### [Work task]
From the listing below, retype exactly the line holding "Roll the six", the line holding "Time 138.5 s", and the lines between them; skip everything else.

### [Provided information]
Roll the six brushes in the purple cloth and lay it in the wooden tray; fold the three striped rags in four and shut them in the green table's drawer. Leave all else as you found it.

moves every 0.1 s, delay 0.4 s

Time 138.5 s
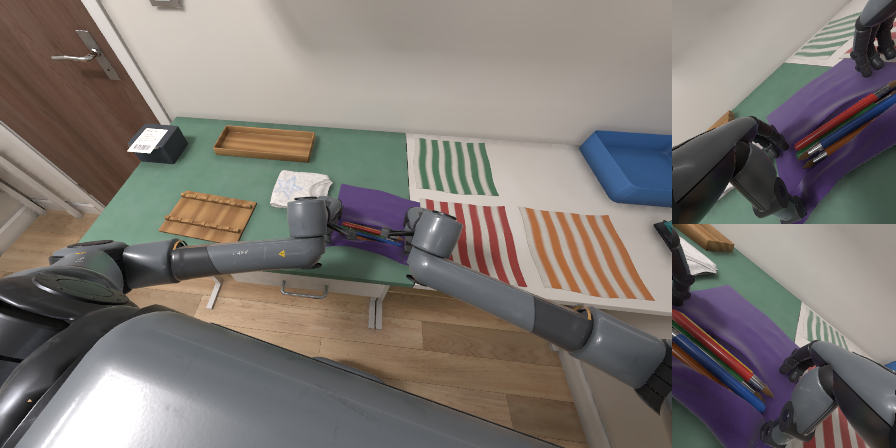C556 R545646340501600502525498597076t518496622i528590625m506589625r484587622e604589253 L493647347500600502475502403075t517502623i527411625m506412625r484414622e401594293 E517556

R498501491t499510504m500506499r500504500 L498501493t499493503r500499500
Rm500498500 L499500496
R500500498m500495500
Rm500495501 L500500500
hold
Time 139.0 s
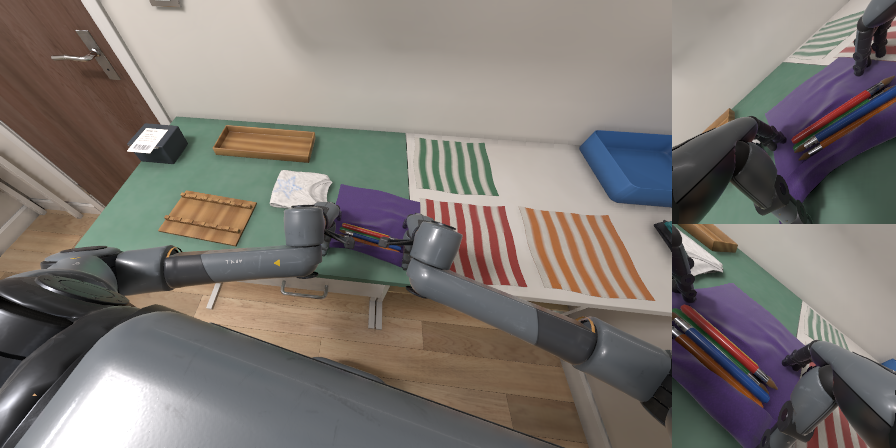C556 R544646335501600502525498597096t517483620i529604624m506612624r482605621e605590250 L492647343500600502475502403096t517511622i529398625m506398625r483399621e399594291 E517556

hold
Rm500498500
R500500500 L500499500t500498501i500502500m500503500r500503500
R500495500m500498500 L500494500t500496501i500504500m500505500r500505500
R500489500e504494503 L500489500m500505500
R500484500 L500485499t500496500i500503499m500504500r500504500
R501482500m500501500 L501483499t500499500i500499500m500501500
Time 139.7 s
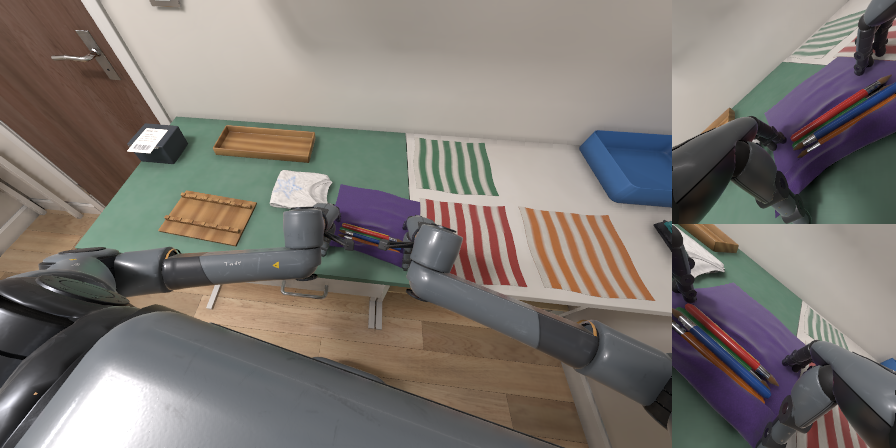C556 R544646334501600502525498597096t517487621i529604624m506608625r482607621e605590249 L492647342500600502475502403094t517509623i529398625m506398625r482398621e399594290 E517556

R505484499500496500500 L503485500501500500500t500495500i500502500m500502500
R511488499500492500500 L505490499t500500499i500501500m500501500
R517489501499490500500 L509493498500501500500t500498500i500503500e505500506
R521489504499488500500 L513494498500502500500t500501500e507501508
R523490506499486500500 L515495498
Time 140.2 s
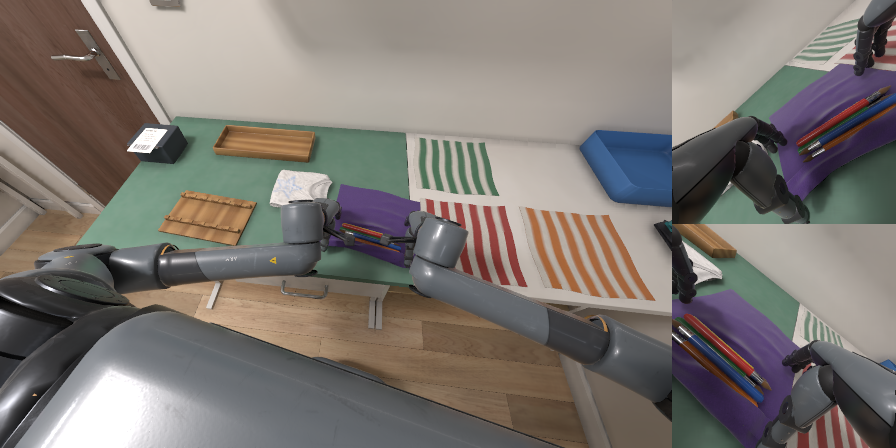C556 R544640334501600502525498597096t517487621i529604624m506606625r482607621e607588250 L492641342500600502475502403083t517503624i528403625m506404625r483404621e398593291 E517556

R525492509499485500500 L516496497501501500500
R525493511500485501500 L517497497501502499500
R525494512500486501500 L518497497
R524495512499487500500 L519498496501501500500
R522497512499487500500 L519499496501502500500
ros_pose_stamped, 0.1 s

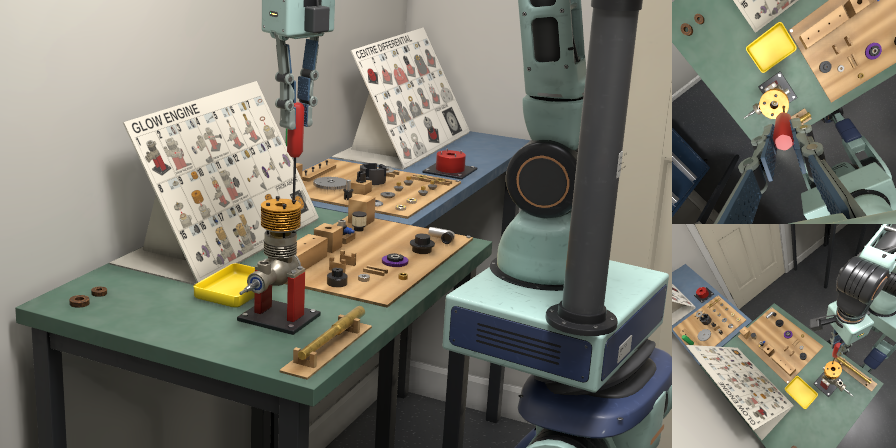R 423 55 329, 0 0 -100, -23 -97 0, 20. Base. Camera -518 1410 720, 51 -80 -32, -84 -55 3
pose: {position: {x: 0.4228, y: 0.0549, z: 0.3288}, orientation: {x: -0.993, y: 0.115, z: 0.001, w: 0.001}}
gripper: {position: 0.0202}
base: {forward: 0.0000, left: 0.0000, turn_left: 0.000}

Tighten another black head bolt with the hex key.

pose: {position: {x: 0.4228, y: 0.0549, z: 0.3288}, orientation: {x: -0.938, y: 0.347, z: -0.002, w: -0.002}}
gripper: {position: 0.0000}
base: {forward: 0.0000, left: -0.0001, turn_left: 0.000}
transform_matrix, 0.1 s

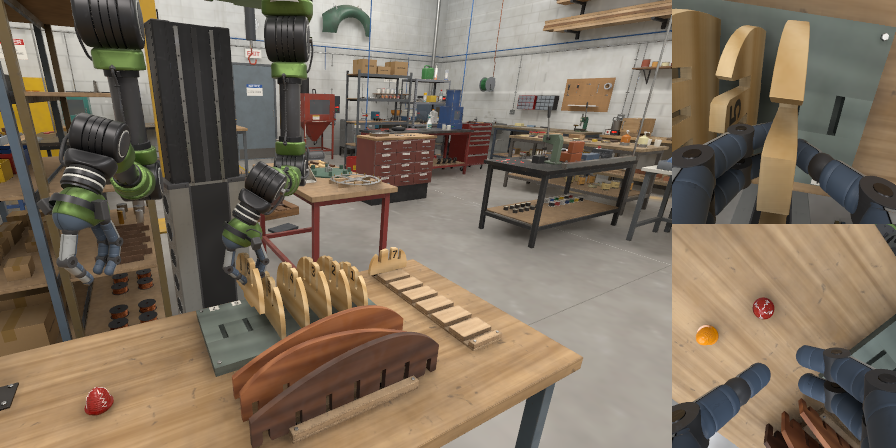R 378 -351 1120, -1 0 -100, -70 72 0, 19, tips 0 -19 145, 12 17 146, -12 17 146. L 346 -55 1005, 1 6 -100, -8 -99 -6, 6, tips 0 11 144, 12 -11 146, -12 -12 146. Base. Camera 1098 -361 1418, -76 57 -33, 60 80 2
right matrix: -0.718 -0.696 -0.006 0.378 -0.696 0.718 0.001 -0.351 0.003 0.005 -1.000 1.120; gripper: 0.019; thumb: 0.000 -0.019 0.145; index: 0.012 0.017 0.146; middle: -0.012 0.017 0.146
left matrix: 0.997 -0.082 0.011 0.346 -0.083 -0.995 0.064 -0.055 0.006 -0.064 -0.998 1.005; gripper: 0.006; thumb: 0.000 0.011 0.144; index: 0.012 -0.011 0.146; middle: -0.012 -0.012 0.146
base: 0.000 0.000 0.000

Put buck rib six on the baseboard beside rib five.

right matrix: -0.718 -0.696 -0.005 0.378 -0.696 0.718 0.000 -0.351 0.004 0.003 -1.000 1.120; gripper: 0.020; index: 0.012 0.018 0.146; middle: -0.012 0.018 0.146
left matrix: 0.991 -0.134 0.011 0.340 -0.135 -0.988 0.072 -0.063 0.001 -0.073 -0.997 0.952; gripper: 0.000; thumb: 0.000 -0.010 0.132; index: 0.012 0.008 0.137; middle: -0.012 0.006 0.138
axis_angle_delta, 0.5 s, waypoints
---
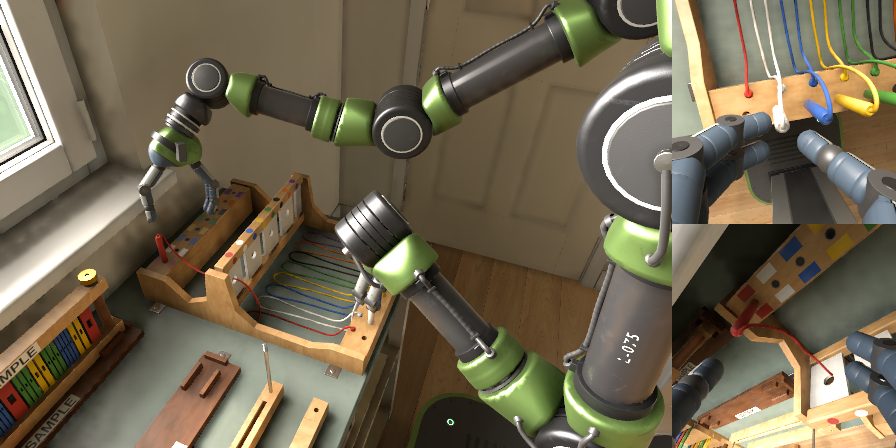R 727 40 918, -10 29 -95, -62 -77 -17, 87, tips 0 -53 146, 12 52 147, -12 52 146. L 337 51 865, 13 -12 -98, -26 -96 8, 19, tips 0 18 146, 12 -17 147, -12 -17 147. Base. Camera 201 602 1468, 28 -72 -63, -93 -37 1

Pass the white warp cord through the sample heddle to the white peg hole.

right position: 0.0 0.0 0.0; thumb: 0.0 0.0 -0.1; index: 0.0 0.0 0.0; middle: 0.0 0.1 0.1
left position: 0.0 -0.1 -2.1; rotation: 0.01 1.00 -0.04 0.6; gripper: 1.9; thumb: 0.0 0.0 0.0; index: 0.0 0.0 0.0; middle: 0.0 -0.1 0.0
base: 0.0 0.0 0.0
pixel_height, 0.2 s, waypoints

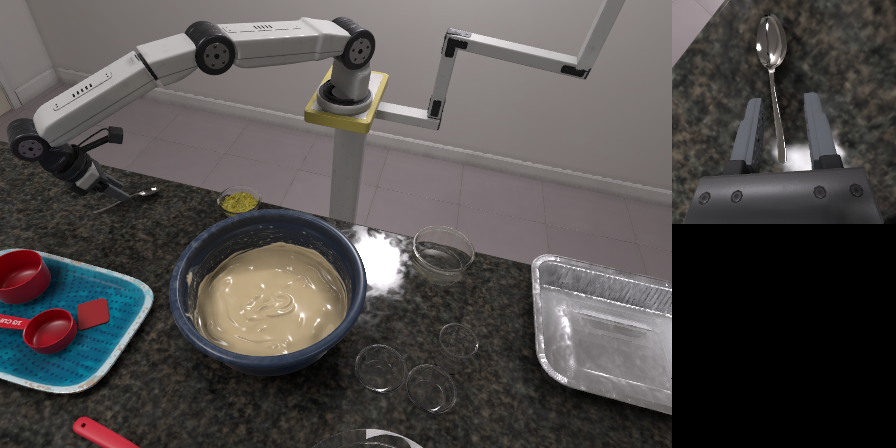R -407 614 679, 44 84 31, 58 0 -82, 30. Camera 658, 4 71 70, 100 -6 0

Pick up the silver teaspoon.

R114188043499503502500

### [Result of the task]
Roll the six brushes in the purple cloth and lay it in the wooden tray; fold the three striped rags in four and shut them in the green table's drawer. Leave all else as you found it.

moves every 0.1 s, delay 0.4 s

Time 138.5 s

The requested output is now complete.